There’s a common thread here: When we receded, our enemies advanced. It turns out that the alternative to projecting American power isn’t peace but a power vacuum that our enemies are eager to fill. And indeed, by 2015, it seemed that Obama had awoken to that reality. Without fanfare and without mea culpas, our policies began to change. Thousands of soldiers flowed back into Iraq, even engaging in ground combat. We maintained troops in Afghanistan. And American air power began striking targets in at least a half-dozen different countries.

#related#In other words, Obama got busy correcting key mistakes. If the Mosul offensive can succeed by inauguration day, he will have partly re-won the Iraq war, and President Trump will at least have the advantage of facing a profoundly weakened ISIS. But mistakes have lasting legacies. Trump will face a stronger Iran, seemingly endless war in Afghanistan, a violent and dangerous strategic situation in Syria, and a magnified terror threat from jihadists who’ve now spread to cities across the world.

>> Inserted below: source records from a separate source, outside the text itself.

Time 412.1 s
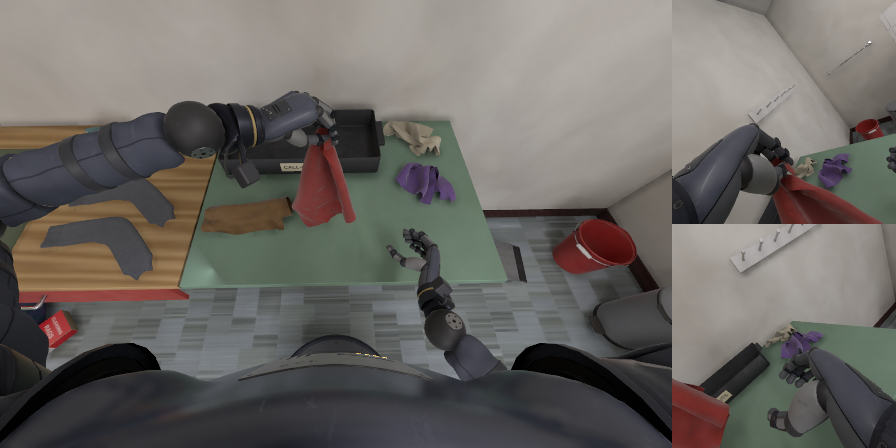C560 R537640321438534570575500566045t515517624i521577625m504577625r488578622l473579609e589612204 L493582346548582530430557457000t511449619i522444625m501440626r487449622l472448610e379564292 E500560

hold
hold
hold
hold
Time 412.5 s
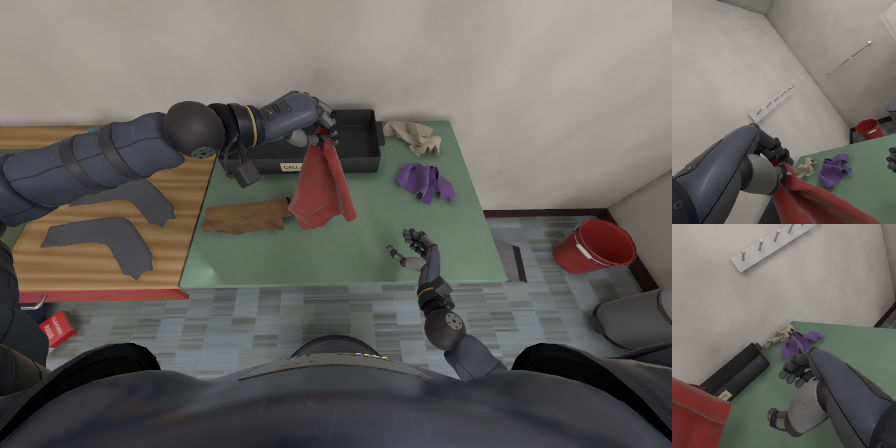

Osama bin Laden is dead, but ISIS is alive. There has been no 9/11-style terror attack, but there have been attacks in Paris, Brussels, Fort Hood, Boston, Chattanooga, San Bernardino, Orlando, St. Cloud, Manhattan, and Columbus. Jihadist violence has killed hundreds of thousands and displaced millions. Iran’s nuclear program has arguably been slowed, but at the price of magnifying its power, influence, and ability to kill Americans. So Obama’s legacy is mixed. He had his successes, but he fails the simplest test of all: Are we really safer today than we were eight years ago?